KeyDB: Keydb replica is sending an error to its master
Describe the bug We have 2 keydb pods in active-replica. For some reason one of the pods started sends errors
== CRITICAL == This replica is sending an error to its master: 'command did not execute' after processing the command 'rreplay.
In this moment this pod was near its maxmemory limit(in our case 2gb) and started to send OOM for any new write. However, we have volatile-lru eviction policy and it didn’t cleanup memory. As result it was near maxmemory around 4 hours, until we mentioned the issue. The most interesting thing that this pod had just 4 keys and there were nothing to clean, and second alive pod had almost 300 and used just around 700mb of memory. On another pod there were no any errors in logs at all. After pod restart it back to normal and started to use around 150mb after sync with second pod.
# Memory
used_memory:2319649624
used_memory_human:2.16G
used_memory_rss:2144624640
used_memory_rss_human:2.00G
used_memory_peak:2323309320
used_memory_peak_human:2.16G
used_memory_peak_perc:99.84%
used_memory_overhead:10226950
used_memory_startup:9109968
used_memory_dataset:2309422674
used_memory_dataset_perc:99.95%
allocator_allocated:2320237592
allocator_active:2333794304
allocator_resident:2410905600
total_system_memory:67557654528
total_system_memory_human:62.92G
used_memory_lua:44032
used_memory_lua_human:43.00K
used_memory_scripts:200
used_memory_scripts_human:200B
number_of_cached_scripts:1
maxmemory:2147483648
maxmemory_human:2.00G
maxmemory_policy:volatile-lru
allocator_frag_ratio:1.01
allocator_frag_bytes:13556712
allocator_rss_ratio:1.03
allocator_rss_bytes:77111296
rss_overhead_ratio:0.89
rss_overhead_bytes:-266280960
mem_fragmentation_ratio:0.92
mem_fragmentation_bytes:-174982480
mem_not_counted_for_evict:0
mem_replication_backlog:1048576
mem_clients_slaves:17186
mem_clients_normal:34372
mem_aof_buffer:0
mem_allocator:jemalloc-5.1.0
active_defrag_running:0
lazyfree_pending_objects:0
Replication config seems to be ok as well:
role:active-replica
master_global_link_status:up
Master 0:
master_host:keydb-1
master_port:6379
master_link_status:up
master_last_io_seconds_ago:6
master_sync_in_progress:0
slave_repl_offset:3301405475576
slave_priority:100
slave_read_only:0
connected_slaves:1
slave0:ip=keydb-1-ip,port=6379,state=online,offset=3927683809290,lag=0
master_replid:b8f99c843eba332f8f4da5aa6979083df56ea236
master_replid2:0000000000000000000000000000000000000000
master_repl_offset:3927683809290
second_repl_offset:-1
repl_backlog_active:1
repl_backlog_size:1048576
repl_backlog_first_byte_offset:3927682760715
repl_backlog_histlen:1048576
** Log Files **
== CRITICAL == This replica is sending an error to its master: 'command did not execute' after processing the command 'rreplay
Keydb image: eqalpha/keydb:x86_64_v6.0.8
About this issue
- Original URL
- State: open
- Created 4 years ago
- Reactions: 12
- Comments: 16
Same here… would love to see some movement on resolving this issue.

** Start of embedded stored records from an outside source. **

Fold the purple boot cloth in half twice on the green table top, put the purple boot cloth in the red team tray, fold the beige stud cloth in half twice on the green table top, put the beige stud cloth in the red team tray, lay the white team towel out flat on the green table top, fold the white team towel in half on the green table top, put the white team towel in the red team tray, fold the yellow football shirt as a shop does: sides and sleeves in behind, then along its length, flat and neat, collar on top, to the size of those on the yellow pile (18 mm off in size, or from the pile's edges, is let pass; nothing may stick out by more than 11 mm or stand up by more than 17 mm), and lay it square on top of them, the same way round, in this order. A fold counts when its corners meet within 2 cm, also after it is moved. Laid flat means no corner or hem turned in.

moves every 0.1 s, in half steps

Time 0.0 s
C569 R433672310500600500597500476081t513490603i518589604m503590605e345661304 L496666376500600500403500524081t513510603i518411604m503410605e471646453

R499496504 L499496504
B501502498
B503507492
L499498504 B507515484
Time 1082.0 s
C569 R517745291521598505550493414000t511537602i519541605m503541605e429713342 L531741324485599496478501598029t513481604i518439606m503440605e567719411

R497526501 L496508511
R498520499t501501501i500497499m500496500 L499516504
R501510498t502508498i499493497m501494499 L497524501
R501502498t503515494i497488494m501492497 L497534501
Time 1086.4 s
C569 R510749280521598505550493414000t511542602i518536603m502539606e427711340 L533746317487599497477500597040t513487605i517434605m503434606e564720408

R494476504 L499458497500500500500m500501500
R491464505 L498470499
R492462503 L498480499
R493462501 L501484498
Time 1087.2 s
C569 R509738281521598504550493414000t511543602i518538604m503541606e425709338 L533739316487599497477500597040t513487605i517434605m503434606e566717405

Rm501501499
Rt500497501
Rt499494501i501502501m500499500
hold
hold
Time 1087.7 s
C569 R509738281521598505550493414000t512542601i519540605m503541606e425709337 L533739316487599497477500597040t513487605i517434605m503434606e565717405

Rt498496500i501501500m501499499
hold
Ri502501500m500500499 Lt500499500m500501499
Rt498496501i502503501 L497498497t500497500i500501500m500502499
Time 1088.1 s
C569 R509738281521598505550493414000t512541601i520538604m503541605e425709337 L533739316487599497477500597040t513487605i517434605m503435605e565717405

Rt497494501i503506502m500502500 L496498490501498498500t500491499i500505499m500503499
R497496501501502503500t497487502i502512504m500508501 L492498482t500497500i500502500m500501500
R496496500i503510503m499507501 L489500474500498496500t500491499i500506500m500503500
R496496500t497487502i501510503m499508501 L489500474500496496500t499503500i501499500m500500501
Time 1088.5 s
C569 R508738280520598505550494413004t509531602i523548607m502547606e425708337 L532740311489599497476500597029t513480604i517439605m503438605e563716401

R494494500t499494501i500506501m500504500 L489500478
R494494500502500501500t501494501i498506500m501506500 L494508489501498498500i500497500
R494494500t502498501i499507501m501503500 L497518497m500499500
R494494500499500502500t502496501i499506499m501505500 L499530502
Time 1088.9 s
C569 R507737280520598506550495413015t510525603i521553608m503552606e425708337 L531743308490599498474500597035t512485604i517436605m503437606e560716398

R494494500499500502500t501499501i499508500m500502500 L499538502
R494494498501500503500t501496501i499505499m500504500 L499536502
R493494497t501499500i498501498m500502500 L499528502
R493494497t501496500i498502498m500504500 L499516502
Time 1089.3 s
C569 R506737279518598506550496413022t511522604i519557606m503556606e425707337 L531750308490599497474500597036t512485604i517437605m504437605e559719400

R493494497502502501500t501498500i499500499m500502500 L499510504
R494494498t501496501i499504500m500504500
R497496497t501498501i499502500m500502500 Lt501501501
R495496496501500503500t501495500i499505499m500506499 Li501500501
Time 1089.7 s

** Log Files ** == CRITICAL == This replica is sending an error to its master: ‘command did not execute’ after processing the command 'rreplay
Keydb image: eqalpha/keydb:x86_64_v6.2.1
Based on short investigation we deducted out that it was due to multi-master, active-replica configuration that caused it. Rebooting of one of these masters caused a some sort of sync burst between the nodes. If I remember correctly, for us it was seen in 3 > node setups, but not in 2 node setups.
We deducted that we can live without multi master, active-replica setup and moved to master-slave configuration for stability. In larger db use case reverted back to redis.